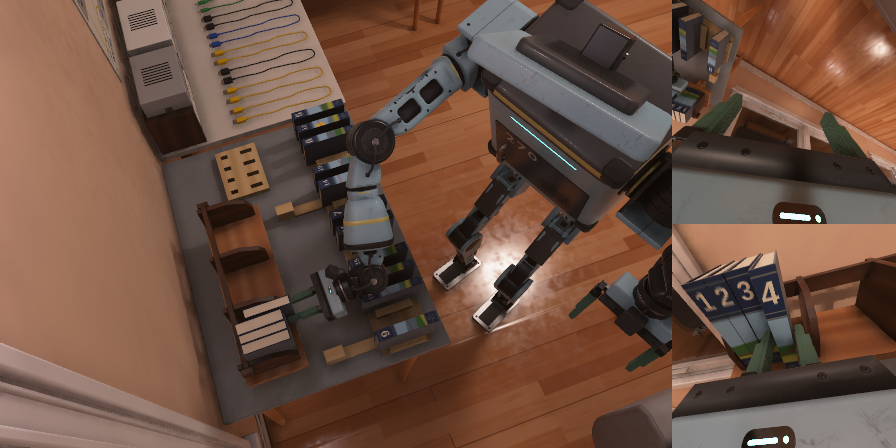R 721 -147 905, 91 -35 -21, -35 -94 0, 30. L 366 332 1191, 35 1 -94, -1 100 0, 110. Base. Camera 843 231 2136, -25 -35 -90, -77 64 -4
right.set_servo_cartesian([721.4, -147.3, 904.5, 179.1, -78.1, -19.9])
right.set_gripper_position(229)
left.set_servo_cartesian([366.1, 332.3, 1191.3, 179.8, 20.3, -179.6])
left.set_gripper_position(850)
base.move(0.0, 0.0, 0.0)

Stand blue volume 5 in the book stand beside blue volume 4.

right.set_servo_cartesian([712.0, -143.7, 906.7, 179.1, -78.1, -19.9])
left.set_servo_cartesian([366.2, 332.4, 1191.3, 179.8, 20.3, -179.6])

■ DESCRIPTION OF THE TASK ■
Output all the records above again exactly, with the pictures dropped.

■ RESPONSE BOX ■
R 721 -147 905, 91 -35 -21, -35 -94 0, 30. L 366 332 1191, 35 1 -94, -1 100 0, 110. Base. Camera 843 231 2136, -25 -35 -90, -77 64 -4
right.set_servo_cartesian([721.4, -147.3, 904.5, 179.1, -78.1, -19.9])
right.set_gripper_position(229)
left.set_servo_cartesian([366.1, 332.3, 1191.3, 179.8, 20.3, -179.6])
left.set_gripper_position(850)
base.move(0.0, 0.0, 0.0)

Stand blue volume 5 in the book stand beside blue volume 4.

right.set_servo_cartesian([712.0, -143.7, 906.7, 179.1, -78.1, -19.9])
left.set_servo_cartesian([366.2, 332.4, 1191.3, 179.8, 20.3, -179.6])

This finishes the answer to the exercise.